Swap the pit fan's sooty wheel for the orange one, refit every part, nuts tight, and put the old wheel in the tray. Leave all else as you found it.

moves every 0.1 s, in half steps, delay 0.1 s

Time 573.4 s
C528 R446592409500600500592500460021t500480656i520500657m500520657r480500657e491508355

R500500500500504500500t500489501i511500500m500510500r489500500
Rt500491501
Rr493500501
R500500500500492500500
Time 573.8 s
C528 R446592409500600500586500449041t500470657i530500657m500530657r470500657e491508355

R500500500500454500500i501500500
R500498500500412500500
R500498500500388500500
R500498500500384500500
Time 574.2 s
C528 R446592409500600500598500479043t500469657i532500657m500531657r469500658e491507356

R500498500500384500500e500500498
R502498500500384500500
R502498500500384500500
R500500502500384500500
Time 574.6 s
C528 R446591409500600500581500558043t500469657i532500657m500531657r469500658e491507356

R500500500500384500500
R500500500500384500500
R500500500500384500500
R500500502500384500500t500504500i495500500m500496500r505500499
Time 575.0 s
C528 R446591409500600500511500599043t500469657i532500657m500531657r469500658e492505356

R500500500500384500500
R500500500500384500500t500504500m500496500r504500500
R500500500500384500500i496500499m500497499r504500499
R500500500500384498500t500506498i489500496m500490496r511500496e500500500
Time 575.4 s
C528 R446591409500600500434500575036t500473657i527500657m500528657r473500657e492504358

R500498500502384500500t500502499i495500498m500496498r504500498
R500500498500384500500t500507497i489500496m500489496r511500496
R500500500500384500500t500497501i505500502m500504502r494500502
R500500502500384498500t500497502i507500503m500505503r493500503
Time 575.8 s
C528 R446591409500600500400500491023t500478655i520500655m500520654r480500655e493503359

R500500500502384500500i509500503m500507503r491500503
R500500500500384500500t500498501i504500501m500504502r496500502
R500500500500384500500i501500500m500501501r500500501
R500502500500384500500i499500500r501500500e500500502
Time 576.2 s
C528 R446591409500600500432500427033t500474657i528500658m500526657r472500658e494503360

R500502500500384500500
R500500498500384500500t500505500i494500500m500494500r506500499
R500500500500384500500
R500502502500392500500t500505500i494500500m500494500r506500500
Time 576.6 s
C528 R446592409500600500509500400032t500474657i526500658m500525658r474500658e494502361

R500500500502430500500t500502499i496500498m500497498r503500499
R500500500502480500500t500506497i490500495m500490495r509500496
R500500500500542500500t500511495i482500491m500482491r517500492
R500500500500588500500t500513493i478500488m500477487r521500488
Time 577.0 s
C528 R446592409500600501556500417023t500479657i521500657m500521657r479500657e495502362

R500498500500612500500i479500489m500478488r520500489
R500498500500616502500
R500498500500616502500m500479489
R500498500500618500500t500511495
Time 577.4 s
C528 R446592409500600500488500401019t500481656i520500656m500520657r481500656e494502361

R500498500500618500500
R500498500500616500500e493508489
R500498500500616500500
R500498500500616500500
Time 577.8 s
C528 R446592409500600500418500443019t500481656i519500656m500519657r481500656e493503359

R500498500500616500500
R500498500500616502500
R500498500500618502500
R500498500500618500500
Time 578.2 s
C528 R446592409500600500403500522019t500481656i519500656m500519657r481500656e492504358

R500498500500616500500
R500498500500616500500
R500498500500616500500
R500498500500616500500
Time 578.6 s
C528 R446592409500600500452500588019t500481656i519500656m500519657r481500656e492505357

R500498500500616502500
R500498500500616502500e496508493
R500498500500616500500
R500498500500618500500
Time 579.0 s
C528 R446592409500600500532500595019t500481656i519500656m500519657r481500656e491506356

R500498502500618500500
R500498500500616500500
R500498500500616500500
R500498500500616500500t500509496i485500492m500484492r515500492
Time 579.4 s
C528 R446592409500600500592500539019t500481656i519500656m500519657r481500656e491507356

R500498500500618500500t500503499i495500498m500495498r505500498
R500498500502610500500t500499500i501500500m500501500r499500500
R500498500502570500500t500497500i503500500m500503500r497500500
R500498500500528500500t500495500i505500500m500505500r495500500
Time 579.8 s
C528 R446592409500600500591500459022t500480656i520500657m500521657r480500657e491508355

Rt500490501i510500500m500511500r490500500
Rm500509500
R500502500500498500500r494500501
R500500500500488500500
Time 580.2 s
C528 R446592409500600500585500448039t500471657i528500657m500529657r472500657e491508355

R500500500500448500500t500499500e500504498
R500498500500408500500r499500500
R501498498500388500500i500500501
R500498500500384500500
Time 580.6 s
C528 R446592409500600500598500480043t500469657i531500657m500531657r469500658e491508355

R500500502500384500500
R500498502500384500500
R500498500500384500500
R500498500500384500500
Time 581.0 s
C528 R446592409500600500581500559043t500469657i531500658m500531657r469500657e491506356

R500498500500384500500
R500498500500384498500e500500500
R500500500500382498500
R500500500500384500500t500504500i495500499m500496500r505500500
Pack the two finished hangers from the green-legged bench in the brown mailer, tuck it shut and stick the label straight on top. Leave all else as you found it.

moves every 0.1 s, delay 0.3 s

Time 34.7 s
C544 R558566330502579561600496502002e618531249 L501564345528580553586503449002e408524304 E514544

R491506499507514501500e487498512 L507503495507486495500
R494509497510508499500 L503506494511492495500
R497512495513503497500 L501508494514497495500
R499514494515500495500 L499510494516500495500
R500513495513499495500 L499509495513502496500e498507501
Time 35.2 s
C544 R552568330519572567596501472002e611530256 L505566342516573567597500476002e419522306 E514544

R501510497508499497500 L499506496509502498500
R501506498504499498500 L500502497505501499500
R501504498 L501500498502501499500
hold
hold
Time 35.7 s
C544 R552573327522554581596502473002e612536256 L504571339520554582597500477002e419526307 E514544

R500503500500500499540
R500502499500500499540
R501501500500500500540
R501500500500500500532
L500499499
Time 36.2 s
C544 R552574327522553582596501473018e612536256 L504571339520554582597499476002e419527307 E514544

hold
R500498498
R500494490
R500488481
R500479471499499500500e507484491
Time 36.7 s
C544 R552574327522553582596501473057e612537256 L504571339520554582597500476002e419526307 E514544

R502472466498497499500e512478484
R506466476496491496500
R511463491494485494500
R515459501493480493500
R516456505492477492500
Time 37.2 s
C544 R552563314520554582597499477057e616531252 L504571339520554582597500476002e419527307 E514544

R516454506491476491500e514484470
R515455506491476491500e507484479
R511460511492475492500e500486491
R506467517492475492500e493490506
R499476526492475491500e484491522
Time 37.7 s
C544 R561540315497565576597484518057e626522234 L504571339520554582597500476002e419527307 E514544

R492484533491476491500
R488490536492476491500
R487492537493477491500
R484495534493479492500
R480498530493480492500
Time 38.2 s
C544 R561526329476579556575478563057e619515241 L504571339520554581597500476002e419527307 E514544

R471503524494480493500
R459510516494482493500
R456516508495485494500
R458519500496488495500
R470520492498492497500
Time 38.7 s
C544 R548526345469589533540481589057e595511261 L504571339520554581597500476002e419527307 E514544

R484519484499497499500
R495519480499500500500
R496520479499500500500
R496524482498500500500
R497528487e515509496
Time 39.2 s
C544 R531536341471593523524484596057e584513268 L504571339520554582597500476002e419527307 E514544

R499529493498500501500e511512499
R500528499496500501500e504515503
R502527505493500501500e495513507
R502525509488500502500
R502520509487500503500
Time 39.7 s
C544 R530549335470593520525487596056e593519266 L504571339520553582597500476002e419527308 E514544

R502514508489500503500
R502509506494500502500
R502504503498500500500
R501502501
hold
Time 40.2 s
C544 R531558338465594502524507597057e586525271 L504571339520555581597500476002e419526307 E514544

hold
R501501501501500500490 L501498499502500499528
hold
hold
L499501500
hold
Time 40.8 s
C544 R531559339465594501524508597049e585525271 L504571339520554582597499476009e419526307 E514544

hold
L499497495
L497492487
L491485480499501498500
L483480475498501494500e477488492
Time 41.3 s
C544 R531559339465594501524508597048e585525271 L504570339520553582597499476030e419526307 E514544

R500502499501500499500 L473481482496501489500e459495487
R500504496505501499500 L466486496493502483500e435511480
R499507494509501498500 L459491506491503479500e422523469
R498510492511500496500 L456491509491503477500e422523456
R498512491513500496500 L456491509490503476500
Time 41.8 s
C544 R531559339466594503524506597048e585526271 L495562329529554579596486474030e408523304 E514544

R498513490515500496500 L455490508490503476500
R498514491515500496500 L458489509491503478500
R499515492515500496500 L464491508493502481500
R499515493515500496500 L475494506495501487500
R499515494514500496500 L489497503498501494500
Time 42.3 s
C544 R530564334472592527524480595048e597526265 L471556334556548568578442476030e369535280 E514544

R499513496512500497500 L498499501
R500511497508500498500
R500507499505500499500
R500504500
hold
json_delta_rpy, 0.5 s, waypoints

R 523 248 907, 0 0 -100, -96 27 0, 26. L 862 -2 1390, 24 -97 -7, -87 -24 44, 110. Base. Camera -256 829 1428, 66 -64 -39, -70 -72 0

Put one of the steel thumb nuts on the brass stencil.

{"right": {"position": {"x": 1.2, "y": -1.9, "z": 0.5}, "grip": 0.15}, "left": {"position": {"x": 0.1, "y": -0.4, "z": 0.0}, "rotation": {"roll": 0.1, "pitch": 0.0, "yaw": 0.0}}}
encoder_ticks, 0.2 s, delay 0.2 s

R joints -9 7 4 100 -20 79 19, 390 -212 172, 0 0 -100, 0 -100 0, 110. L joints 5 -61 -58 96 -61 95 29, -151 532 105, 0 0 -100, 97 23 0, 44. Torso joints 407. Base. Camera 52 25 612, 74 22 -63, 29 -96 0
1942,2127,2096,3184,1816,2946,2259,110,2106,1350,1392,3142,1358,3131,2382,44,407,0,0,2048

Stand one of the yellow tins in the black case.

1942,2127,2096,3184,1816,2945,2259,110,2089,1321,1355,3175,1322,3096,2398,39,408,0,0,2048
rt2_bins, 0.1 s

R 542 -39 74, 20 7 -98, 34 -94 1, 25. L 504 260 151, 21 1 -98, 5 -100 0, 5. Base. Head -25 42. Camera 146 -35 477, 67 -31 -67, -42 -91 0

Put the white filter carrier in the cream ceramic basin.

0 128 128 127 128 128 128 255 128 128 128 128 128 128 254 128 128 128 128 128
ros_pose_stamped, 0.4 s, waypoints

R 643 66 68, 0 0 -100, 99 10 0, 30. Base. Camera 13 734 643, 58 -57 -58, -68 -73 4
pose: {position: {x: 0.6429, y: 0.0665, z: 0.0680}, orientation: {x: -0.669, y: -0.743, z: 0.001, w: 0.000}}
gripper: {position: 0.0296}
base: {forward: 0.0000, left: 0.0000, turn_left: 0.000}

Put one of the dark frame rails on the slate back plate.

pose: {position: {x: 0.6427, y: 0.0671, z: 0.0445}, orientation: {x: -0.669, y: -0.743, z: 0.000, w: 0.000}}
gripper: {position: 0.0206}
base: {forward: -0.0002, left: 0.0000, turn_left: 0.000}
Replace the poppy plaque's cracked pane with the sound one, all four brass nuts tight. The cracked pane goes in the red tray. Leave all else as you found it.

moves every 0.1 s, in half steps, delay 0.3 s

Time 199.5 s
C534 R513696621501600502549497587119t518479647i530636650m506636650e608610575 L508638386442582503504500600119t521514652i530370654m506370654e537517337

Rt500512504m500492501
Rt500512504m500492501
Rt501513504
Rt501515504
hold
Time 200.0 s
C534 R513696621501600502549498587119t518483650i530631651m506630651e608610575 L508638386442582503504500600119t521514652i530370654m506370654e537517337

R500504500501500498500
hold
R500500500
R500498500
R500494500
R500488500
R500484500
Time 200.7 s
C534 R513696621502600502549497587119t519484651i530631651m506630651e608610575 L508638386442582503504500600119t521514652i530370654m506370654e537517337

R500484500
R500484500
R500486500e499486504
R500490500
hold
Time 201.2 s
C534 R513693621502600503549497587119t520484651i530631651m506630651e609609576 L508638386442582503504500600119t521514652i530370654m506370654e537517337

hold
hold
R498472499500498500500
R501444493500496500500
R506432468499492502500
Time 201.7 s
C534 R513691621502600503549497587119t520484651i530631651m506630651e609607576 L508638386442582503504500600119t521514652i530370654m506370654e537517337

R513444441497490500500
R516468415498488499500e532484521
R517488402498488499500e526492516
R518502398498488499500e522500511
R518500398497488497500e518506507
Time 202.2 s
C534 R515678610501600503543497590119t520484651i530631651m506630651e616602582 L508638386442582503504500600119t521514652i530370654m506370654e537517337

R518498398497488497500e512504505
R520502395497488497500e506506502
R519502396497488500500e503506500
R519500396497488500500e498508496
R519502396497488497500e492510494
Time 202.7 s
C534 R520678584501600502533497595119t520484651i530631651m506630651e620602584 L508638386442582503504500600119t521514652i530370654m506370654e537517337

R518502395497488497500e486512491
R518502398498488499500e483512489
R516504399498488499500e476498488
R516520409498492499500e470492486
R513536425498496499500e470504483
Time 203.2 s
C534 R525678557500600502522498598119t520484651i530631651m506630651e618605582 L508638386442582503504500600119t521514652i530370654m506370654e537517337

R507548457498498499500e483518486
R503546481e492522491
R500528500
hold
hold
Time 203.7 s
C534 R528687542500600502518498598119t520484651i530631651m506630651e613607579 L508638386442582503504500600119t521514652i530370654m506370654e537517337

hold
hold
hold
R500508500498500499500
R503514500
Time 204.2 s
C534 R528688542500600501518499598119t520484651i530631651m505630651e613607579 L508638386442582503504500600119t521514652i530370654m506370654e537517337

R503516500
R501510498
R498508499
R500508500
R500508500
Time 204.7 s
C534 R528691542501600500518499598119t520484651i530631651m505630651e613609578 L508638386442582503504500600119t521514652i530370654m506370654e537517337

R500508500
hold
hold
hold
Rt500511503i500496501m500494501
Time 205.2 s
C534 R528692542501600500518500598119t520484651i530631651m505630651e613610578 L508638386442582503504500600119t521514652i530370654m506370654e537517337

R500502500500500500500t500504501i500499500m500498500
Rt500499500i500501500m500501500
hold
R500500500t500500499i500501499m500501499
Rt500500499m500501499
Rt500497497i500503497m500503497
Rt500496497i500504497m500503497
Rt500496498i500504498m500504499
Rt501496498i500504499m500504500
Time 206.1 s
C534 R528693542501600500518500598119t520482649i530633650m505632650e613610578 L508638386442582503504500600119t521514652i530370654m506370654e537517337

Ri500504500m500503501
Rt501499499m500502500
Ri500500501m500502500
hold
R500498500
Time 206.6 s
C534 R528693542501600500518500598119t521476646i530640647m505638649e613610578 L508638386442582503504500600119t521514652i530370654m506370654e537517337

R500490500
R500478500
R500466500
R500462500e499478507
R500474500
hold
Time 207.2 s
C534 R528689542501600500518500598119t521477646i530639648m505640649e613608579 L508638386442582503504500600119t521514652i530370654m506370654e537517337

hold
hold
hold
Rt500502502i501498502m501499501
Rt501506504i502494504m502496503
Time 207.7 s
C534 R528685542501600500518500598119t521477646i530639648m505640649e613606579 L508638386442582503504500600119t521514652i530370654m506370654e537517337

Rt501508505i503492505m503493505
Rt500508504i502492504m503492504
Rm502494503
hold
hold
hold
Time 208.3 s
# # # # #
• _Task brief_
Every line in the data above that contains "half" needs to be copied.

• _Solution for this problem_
moves every 0.1 s, in half steps, delay 0.1 s
moves every 0.1 s, in half steps, delay 0.3 s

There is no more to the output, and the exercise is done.